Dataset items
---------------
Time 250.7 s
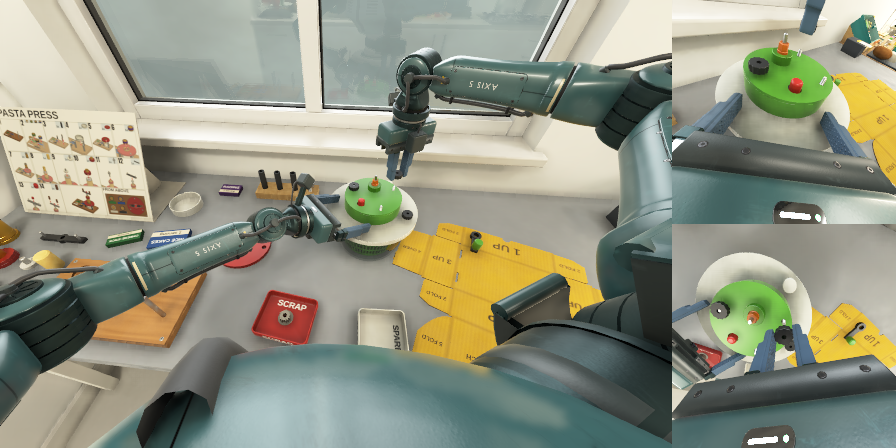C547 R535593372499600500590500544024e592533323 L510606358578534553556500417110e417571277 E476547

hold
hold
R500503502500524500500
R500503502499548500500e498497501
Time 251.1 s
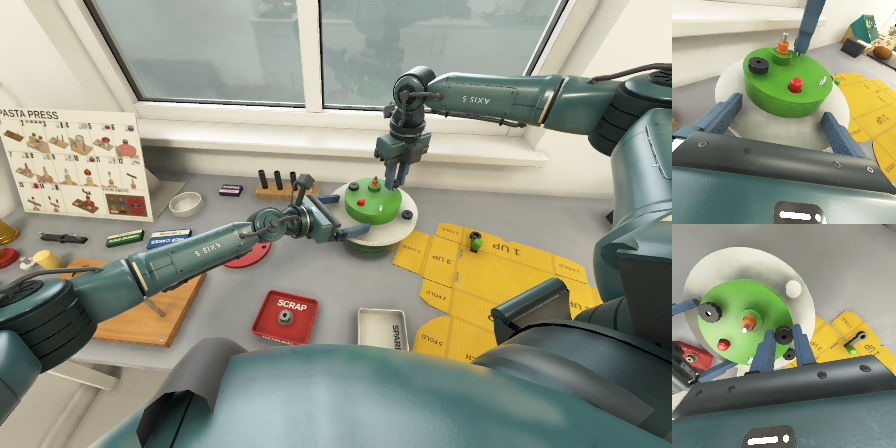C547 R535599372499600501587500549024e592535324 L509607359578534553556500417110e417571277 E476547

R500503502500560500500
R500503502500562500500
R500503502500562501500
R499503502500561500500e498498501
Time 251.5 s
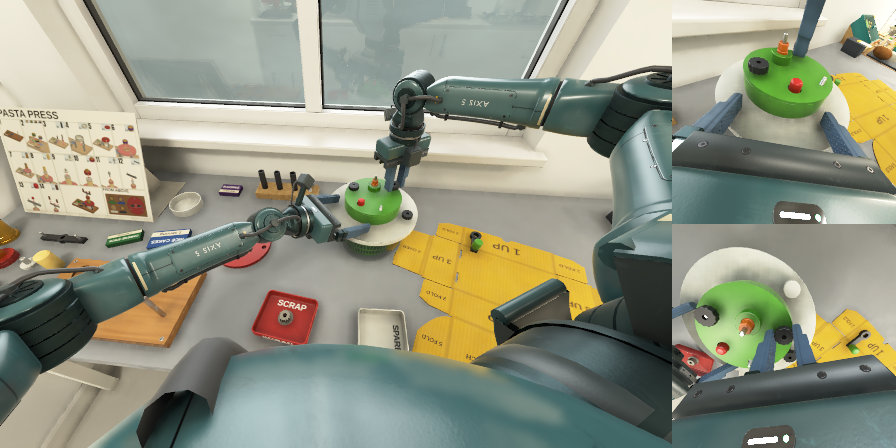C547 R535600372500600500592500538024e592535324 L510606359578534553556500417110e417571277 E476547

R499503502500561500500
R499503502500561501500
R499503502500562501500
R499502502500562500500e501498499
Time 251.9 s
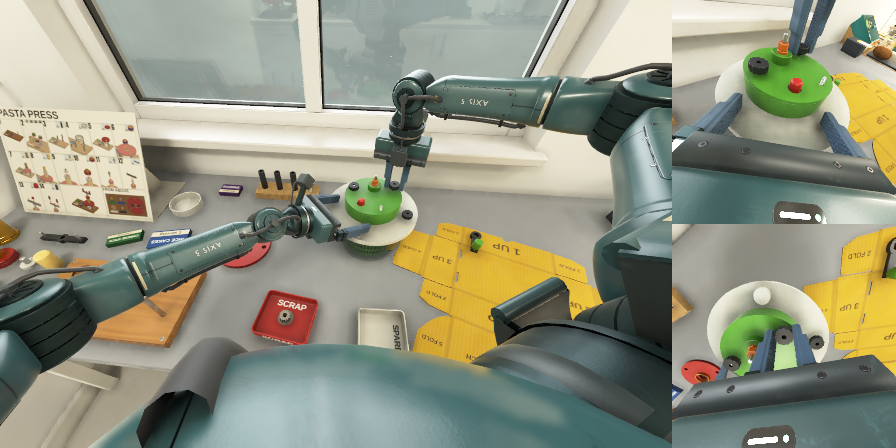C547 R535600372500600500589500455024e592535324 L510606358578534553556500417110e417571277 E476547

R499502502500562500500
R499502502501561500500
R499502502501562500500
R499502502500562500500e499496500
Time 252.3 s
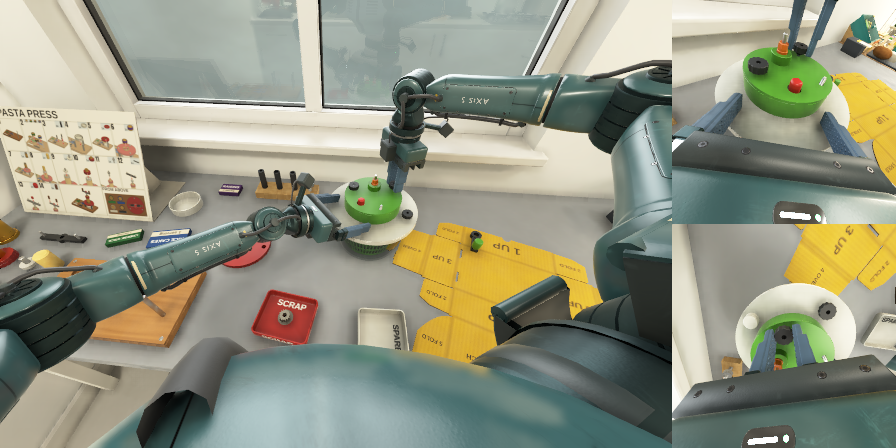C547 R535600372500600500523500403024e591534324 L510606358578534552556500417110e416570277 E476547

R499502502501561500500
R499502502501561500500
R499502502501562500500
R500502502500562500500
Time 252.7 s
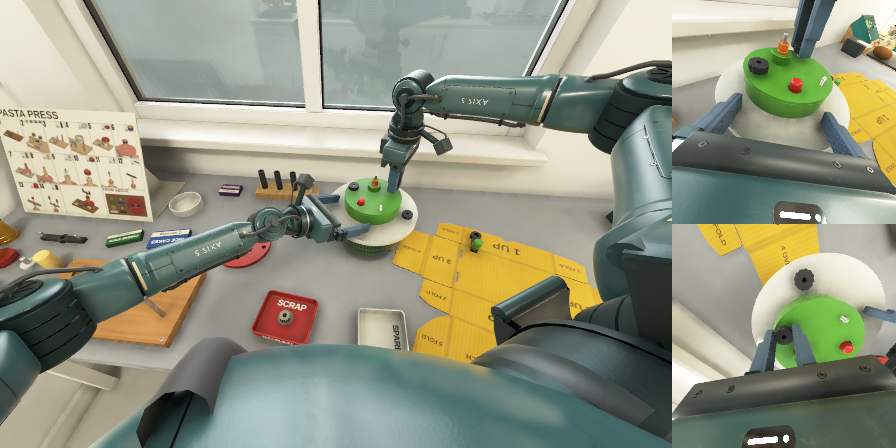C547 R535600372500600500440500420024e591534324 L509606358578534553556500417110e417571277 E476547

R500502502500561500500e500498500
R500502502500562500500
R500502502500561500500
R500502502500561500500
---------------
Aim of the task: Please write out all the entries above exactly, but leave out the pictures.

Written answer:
Time 250.7 s
C547 R535593372499600500590500544024e592533323 L510606358578534553556500417110e417571277 E476547

hold
hold
R500503502500524500500
R500503502499548500500e498497501
Time 251.1 s
C547 R535599372499600501587500549024e592535324 L509607359578534553556500417110e417571277 E476547

R500503502500560500500
R500503502500562500500
R500503502500562501500
R499503502500561500500e498498501
Time 251.5 s
C547 R535600372500600500592500538024e592535324 L510606359578534553556500417110e417571277 E476547

R499503502500561500500
R499503502500561501500
R499503502500562501500
R499502502500562500500e501498499
Time 251.9 s
C547 R535600372500600500589500455024e592535324 L510606358578534553556500417110e417571277 E476547

R499502502500562500500
R499502502501561500500
R499502502501562500500
R499502502500562500500e499496500
Time 252.3 s
C547 R535600372500600500523500403024e591534324 L510606358578534552556500417110e416570277 E476547

R499502502501561500500
R499502502501561500500
R499502502501562500500
R500502502500562500500
Time 252.7 s
C547 R535600372500600500440500420024e591534324 L509606358578534553556500417110e417571277 E476547

R500502502500561500500e500498500
R500502502500562500500
R500502502500561500500
R500502502500561500500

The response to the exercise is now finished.